The rules section of the flexc++ input file contains rules of the form:

pattern    action

Action is optional, and is separated from pattern by spaces and/or tabs. It consists of a single-line C++-statement, or it consists of a compound statement that may span several lines.

Alternatively, an action may consist of a vertical bar (`|'). A vertical bar indicates that pattern uses the same action as the next rule.

3.3: Comment

Comment may be used almost everywhere in flexc++'s input file. Both traditional C-style multi-line comment (i.e., /* ... */) and C++ style end-of-line comment (i.e., // ...) can be used. Indentation is optional.

When comment is encountered outside of an action, flexc++ discards the comment, while all comment provided in the contect of actions are copied verbatim to the generated source file.

Comment cannot be used when defining named regular expressions in the definitions section.

3.4: Patterns

The patterns in the input (see Rules Section 3.2) are written using an extended set of regular expressions.

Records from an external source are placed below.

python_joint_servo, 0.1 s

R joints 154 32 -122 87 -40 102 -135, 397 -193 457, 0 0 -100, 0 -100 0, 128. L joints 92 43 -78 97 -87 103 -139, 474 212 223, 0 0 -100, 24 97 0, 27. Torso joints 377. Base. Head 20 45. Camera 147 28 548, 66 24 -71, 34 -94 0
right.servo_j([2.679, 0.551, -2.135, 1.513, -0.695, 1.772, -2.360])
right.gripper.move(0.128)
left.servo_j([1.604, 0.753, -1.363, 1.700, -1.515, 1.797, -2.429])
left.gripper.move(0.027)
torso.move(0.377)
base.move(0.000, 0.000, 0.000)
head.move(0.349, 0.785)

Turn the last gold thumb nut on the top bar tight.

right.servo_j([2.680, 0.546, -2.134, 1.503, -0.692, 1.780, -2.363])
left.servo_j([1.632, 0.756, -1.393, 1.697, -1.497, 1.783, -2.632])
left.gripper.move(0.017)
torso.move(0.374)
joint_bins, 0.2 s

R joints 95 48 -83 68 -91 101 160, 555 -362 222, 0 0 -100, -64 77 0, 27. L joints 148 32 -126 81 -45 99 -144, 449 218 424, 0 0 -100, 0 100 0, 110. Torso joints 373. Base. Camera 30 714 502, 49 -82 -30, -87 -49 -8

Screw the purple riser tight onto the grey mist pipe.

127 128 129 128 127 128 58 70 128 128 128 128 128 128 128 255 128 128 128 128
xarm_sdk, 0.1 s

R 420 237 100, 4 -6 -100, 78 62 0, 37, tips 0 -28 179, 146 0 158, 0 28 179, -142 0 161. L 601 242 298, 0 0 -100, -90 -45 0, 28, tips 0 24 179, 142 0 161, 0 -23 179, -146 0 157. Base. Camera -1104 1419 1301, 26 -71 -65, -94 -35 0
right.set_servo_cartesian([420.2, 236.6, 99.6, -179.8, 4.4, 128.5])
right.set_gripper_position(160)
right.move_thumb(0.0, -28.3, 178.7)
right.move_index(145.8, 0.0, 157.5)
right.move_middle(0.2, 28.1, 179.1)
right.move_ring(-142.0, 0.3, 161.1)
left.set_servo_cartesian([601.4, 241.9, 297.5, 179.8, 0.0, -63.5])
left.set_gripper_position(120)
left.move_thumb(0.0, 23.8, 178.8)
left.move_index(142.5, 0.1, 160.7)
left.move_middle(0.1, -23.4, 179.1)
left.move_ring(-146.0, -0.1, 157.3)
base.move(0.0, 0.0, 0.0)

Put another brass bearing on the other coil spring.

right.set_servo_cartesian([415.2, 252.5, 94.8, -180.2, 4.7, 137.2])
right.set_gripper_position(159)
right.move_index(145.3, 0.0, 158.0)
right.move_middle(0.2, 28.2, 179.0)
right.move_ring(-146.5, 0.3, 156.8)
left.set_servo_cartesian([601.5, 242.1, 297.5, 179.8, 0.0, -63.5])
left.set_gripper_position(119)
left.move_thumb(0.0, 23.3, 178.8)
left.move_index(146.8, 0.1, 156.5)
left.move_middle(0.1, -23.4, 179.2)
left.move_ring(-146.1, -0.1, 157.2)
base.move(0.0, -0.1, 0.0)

These are:

Once a character class has started, all subsequent character (ranges) are added to the set, until the final closing bracket (]) has been reached.

Operator precedence

The operators used in specifying regular expressions have the following priorities (listed from lowest to highest):

Different from the lex-standard, but in line with most other regular expression engines the interval operator is given higher precedence than concatenation. To require two repetitions of the word hello use (hello){2} rather than hello{2}, which to flexc++ is identical to the regular expression helloo.

Named regular expressions have the same precedence as parenthesized regular expressions. So after


    WORD  xyz[a-zA-Z]
    %%
    {WORD}{2}
        
the input xyzaxyzb is matched, whereas xyzab isn't.

In addition to characters and ranges of characters, character classes can also contain predefined character sets. These consist of certain names between [: and :] delimiters. The predefined character sets are:

     
         [:alnum:] [:alpha:] [:blank:]
         [:cntrl:] [:digit:] [:graph:]
         [:lower:] [:print:] [:punct:]
         [:space:] [:upper:] [:xdigit:]

These predefined sets designate sets of characters equivalent to the corresponding standard C isXXX function. For example, [:alnum:] defines all characters for which isalnum returns true.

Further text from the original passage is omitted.